Linearized hydrodynamics from probe-sources in the gauge-string duality

TL;DR

This paper investigates how localized sources in a strongly coupled plasma influence its hydrodynamic and non-hydrodynamic responses using gauge-string duality, revealing conditions for laminar wakes and breakdown of hydrodynamics.

Contribution

It provides a comprehensive analysis of the plasma's response to various localized sources within the gauge-string duality framework, highlighting the coexistence of hydrodynamic and non-hydrodynamic effects.

Findings

Identification of non-hydrodynamical contributions at leading order

Conditions for laminar wake formation behind sources

Analysis of hydrodynamic breakdown near sources

Abstract

We study the response of an infinite, asymptotically static N=4 plasma to a generic localized source in the probe approximation.
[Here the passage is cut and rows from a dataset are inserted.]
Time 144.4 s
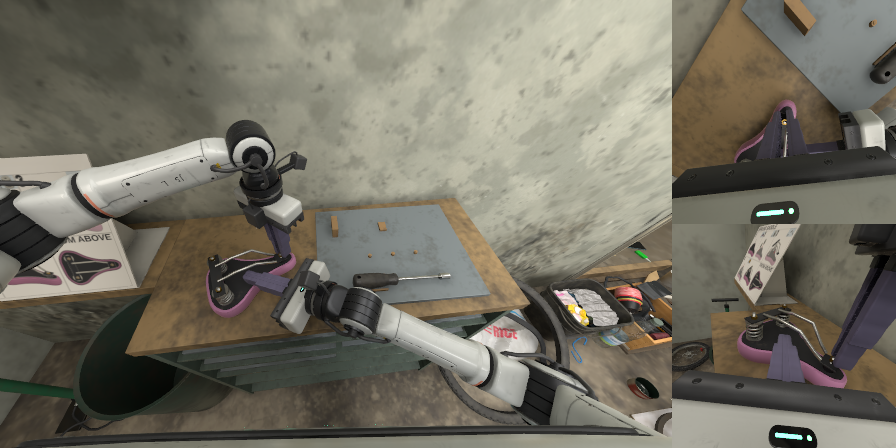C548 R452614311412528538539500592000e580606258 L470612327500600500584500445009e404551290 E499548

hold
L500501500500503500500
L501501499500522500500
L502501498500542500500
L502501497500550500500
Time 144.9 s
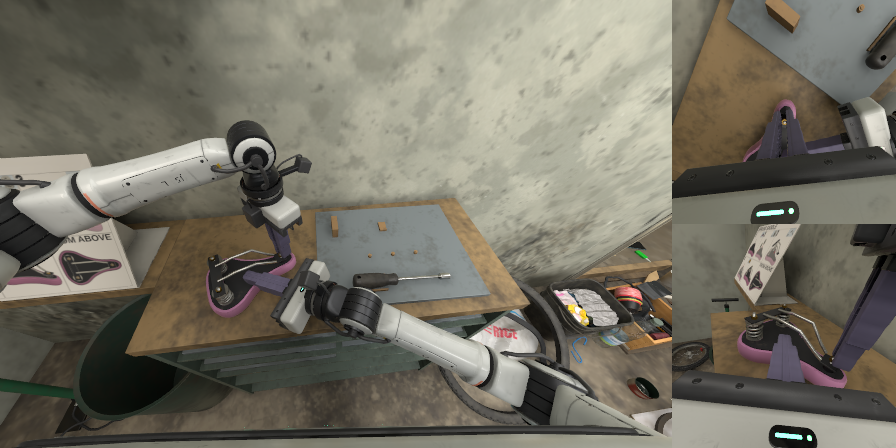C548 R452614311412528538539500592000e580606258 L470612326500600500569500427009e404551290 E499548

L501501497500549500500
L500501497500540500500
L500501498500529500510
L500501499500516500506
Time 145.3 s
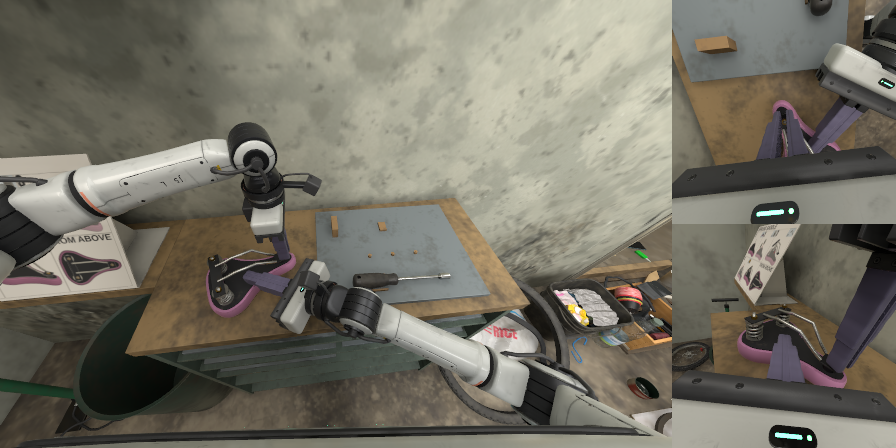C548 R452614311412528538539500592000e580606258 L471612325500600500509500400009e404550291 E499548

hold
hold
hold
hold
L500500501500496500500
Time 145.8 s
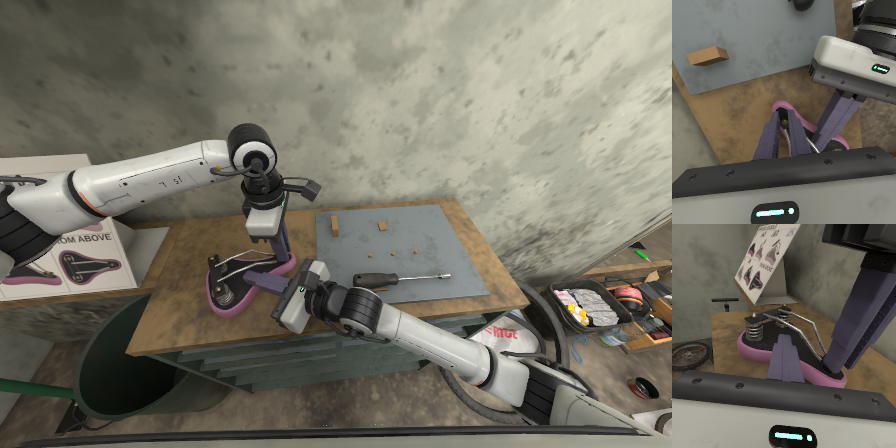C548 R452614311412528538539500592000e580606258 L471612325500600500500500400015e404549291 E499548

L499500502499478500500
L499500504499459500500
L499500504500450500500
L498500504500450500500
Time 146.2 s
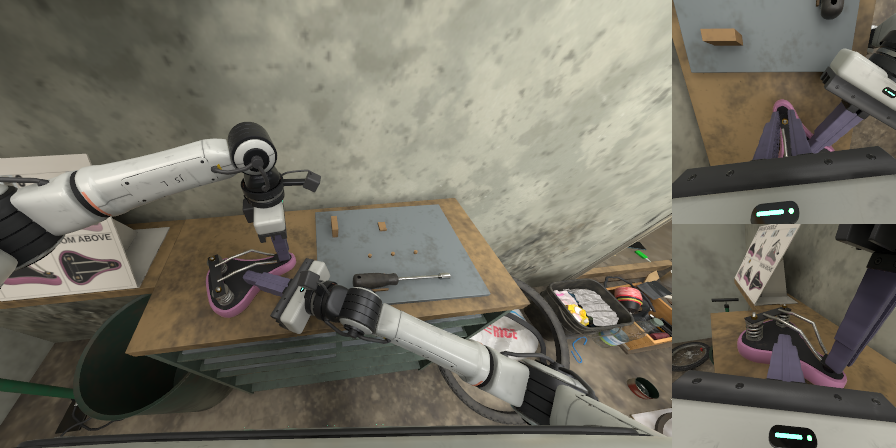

At large distances, the energy momentum tensor of the plasma includes a term which satisfies the constitutive relations of linearized hydrodynamics, but it can also include a non-hydrodynamical term which contributes at the same order as viscous corrections, or even at leading order in some cases. The conditions for the appearance of a laminar wake far behind the source and its relevance for phenomenological models used to explain di-hadron correlations are discussed. We also consider the energy momentum tensor near the source, where the hydrodynamical approximation can be expected to break down. Our analysis encompasses a wide range of sources which are localized in the bulk of AdS, including trailing strings, mesonic and baryonic configurations of strings, and point particles.